Мириам зашлась в припадочном смехе. Сергей смотрел на неё и думал, что у этой девушки могла бы быть прекрасная и беззаботная жизнь, но она упростила её до нижнего предела. Она захотела жить иначе, чем её коммунистический папа из республики. Теперь у Мириам нет никакой жизни. Нет будущего. Нет настоящего. У неё осталось только прошлое.

– Что? Что было дальше?

– Я думала, они его заметут, посадят, отправят на сто первый километр, а они его, – она снова зашлась в хриплом смехе, – а они его завербовали!

– А, тогда понятно! – сказал Сергей, разглядывая девушку. На лице уже были видны следы разложения. Кожа на щеках слегка обвисла, нос покрылся жёсткой корочкой, на великолепных зубах проглядывали едва заметные чёрные отметины. Папа из южной республики был не прав. Надо было забрать дочку поближе к бананам.

– Теперь он тоже стучит. Игорь Кручинин стучит на Влада. Он его пасёт.

– Ух ты! – вырвалось у Сергея. – Надо же. А я думал, что только мы с тобой его обрабатываем.

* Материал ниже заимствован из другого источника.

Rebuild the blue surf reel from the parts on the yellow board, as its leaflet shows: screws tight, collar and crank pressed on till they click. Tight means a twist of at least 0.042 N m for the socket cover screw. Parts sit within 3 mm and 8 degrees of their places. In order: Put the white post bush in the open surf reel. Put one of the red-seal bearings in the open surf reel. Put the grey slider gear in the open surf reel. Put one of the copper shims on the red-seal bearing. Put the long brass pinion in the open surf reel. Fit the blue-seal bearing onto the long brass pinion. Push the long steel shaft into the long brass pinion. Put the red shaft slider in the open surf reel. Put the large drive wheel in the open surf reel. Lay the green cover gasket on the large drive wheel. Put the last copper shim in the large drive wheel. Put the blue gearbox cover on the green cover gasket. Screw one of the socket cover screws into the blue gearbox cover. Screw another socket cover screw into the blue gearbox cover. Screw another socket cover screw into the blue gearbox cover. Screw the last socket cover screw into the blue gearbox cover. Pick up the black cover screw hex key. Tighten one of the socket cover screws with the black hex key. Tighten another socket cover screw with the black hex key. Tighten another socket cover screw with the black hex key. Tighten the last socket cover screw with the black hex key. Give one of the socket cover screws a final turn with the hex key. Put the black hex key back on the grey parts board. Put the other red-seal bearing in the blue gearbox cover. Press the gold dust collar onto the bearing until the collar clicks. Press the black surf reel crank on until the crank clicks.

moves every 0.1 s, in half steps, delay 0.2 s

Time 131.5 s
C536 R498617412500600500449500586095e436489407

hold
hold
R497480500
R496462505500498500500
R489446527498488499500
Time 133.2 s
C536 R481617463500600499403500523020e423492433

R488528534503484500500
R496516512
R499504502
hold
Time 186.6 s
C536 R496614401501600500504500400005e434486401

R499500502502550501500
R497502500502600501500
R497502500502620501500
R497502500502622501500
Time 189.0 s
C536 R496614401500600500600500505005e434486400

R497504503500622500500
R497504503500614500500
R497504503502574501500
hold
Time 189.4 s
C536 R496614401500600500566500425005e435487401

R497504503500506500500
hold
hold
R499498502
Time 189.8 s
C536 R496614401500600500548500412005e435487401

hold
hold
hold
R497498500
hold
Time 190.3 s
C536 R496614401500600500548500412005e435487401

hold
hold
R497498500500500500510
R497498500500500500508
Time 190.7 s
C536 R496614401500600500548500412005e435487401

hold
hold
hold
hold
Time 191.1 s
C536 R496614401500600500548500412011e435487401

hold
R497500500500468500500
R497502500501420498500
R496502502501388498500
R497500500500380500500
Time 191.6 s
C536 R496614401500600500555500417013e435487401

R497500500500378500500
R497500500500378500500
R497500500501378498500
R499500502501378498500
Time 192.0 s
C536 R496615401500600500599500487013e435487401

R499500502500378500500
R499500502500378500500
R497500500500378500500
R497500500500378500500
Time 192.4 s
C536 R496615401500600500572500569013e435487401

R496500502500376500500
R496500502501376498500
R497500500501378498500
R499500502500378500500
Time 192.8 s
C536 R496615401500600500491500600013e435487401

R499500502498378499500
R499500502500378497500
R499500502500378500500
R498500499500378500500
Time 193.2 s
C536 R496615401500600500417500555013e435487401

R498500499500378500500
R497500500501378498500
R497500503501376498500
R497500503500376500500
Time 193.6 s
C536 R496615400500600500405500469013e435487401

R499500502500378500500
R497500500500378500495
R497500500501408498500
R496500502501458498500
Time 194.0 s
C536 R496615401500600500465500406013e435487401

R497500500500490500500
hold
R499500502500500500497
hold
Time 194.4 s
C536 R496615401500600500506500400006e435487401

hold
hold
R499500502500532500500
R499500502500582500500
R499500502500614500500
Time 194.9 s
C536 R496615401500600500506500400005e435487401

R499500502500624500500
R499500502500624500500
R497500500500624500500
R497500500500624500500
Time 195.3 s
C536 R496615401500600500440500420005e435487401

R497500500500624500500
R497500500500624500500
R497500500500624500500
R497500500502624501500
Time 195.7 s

– Да где там! – Она задорно взмахнула тонкой рукой, объёмный рукав блузки взлетел и мягкими складками опал на шею, а тонкая прозрачная кожа на плече засияла от электрического света люстры. Мириам знала, что у неё красивые руки. Сергей невольно отвёл взгляд. На сияющей коже он заметил набухшие вены.

– А Коля? Он на службе органов уже пятьдесят лет! А Игорь! Уже четверо получается, а сколько их было, кого мы не знаем… – Хриплый смех разносился по небольшой комнатке, застревая рваными отголосками в нарядных шторках и складках аккуратно заправленных постелей.

– С кем ты живёшь? Чья это кровать?

– Да одна я живу, вторую комендант поставил для блезиру, вроде не одна я тут проживаю. А то слухи пойдут.

Шахматная доска аккуратным образом расположилась на окне. По клеткам сновали неутомимые пешки, их уже не передвигали, и они сами суетились, перебегая туда-сюда, создавая видимость движения. Мириам утратила основы правильной речи, она разговаривает как законченная наркоманка. Ещё полгода, и от дивной красавицы не останется и следа. Суровый папа не стал держать на юге дочь-блондинку, чтобы не привлекать к себе внимания. Как подросла, сразу сплавил в центр страны. Жестокие нравы в республике. Может, не всё так благополучно у родовитых и знатных? Недаром же Мириам на наркотики подсела.

– А когда Игорь заболел? Не говорил?